9 - Zihni Saran Sorular

40.9K 2.2K 1.1K
                                    

Multi: Cem Adrian- Şimdi rahat uyu

Bundan bi kaç saat önce Mayısın 20'si yani benim doğum günümdü. Öyle bir güne yetiştirmek istedim ama olmadı :'(

(Bu eski anılarımıza el değdiremiyorum)

O zmn biz zihnimizin oynuna gelelim ve hala doğum günüm olduğunu düşünelim :)

Şimdi SİYAH KADİFE CEHENNEMİ kitabıma yazmaya gidiyorum. Ona da beklerim seveceğinize eminim ❤❤

Oy ve yorumları esirgemeyin.

İyi okumalar çiçeklerim🌺🌺

(Bir narçiçeği alalım ↙)

🌺

Bir kalp, bu kadar ağır gelebilir miydi bir adama?

Ömer Asaf'a çok ağır geliyordu. Narçiçeği'nin minik taç yapraklarıyla orada kök saldığını bilmese tutmazdı ki yerinde. Minik kökleri kat kat değeriyle tüm uzuvlarına dokunuyordu. Serpile serpile büyüyor, onu vebalı bir hastalıktan kurtararak, kendi eksenine alıyordu. İyi ki alıyordu.

Çiçeği; zamansız bir kuyunun dibin de bulmuştu onu.

Bir gün ansızın kapısına dadanıp girip yerleştiği kalbe, mis kokulu narçiçeklerini filizlendirerek tutkalımsı bir sevdayla bağlamıştı. Kapısını da kapamış evini kendisiyle mest etmişti.

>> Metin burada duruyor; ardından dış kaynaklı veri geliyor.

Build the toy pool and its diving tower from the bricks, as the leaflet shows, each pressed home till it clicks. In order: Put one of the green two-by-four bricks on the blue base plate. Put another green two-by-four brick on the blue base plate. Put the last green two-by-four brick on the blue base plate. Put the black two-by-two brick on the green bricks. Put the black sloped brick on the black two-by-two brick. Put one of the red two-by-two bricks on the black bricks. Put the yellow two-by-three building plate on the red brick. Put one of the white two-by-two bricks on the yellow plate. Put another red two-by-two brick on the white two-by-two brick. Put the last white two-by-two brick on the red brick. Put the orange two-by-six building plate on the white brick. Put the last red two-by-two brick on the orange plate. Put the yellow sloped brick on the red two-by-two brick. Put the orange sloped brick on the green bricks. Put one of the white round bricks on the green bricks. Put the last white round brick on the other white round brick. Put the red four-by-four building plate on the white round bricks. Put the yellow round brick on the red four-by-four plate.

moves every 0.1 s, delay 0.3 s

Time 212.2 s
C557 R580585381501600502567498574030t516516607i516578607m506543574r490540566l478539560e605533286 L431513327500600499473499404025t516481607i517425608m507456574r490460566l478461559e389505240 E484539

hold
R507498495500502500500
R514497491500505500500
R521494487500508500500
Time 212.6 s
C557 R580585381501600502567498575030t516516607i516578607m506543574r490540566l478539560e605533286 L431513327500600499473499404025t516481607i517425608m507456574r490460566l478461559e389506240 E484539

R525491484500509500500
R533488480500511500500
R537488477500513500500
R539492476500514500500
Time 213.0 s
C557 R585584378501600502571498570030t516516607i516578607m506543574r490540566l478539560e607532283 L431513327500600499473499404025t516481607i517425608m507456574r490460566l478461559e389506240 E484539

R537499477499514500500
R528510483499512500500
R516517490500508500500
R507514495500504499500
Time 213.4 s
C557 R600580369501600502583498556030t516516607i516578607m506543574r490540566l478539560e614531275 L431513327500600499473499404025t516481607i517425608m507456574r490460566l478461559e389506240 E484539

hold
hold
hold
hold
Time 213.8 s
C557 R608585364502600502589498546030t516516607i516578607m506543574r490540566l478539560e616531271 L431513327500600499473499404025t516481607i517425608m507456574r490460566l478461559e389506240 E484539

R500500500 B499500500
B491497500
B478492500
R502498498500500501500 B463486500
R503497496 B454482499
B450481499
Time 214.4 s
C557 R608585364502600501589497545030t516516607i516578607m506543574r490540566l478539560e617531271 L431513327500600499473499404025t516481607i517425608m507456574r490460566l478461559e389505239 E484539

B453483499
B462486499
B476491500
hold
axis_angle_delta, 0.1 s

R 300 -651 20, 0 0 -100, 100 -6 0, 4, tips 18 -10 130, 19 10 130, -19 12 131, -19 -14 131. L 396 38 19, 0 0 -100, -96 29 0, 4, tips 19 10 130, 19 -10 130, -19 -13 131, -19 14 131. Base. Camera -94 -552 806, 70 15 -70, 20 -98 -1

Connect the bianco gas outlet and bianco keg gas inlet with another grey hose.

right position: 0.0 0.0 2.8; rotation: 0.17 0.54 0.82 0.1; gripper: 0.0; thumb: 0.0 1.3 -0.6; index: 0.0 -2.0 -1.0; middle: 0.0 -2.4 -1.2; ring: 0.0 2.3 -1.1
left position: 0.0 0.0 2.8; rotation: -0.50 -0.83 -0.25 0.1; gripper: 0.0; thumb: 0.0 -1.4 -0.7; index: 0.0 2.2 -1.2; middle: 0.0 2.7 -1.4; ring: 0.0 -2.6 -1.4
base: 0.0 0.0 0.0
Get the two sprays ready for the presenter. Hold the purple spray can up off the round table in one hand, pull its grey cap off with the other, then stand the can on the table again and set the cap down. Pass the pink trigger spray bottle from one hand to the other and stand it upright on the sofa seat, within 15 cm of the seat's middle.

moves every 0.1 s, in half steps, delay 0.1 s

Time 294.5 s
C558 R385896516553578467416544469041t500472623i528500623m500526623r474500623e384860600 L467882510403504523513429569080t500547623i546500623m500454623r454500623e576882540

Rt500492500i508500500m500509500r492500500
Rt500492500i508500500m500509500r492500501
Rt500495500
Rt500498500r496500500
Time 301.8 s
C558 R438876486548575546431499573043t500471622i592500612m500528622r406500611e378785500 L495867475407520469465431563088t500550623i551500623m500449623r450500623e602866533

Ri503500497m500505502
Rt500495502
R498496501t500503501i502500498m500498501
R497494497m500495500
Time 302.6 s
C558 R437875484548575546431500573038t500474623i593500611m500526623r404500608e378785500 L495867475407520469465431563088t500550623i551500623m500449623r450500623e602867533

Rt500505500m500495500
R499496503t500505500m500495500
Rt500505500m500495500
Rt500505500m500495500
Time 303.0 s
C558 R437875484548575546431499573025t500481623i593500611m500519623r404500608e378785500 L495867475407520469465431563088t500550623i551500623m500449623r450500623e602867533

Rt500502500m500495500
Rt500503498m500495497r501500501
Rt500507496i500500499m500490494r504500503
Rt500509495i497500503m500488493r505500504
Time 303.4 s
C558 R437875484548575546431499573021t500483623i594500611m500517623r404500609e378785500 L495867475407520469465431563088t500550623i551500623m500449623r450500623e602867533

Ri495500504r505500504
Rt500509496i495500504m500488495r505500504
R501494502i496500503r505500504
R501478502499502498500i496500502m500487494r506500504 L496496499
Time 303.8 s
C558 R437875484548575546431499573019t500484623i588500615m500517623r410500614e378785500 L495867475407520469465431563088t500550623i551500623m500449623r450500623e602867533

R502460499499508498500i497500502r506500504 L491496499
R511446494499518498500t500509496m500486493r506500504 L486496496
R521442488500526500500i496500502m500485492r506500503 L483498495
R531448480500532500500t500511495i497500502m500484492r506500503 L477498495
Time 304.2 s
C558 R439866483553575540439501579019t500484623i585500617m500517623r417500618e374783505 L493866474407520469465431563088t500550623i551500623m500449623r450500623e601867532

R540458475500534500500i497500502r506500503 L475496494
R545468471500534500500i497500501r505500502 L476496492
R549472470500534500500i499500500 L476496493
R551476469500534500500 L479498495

Tüm evren şahit olsun ki; Ömer'in evi Nare'sinin kalbi,
Nare'sinin evi ise Ömer'inin kalbiydi.

Miniğinin kalbinde ki ayaz kendi yüreğine konarak, iri bedenine yaptığı ağırlığı, bile isteye avuçlayarak göğüs gerecekti. Yoluna kul köle olduğu bu kızı omuzlarına koyar onu kendi yükünden bile arındırırdı. Taşıyamadığı her zerreyi taşırdı.

Canının canıydı.

Ondan ayrı gayrısı, ötesi berisi yoktu. Tek o, hep o vardı. Olsundu da. Olacaktı da. Yüreği ona ait, onun tarafından bir mahzene kapatılmıştı. Ömürlüktü.

"B-ba-baba... " fırtına da kalmış çaresiz, titrek bir serçenin kanat çırpınışı gibi bir sesti bu. Yüreği kavruldu Ömer Asaf'ın.

Narçiçeği'nin bu yıkılmış hali kendisini kor ateşlere atılmış gibi hissettiriyordu.

Genç adamın koyu gözleri belli bir ıslaklıkla parıldadı. Endişesi, korkusu somut bir şekilde hissedilebiliyordu. Minik kızına ne olmuştu? Ellerini omuzlarına koydu, meleği çığlık atarak geri kaçmaya çalışırken içinde depremler yaşatıyordu. Bırakmadı. Sıkıca tuttu omuzlarını. Küçük vücudunu kendin çekerek göğsüne yasladı. "Şşşttt" Elleri hala kaçmaya çalışan kızının sırtını okşamaya onu sakinleştirmeye çalıştı. Şakaklarına ecel terleri dökülüyordu.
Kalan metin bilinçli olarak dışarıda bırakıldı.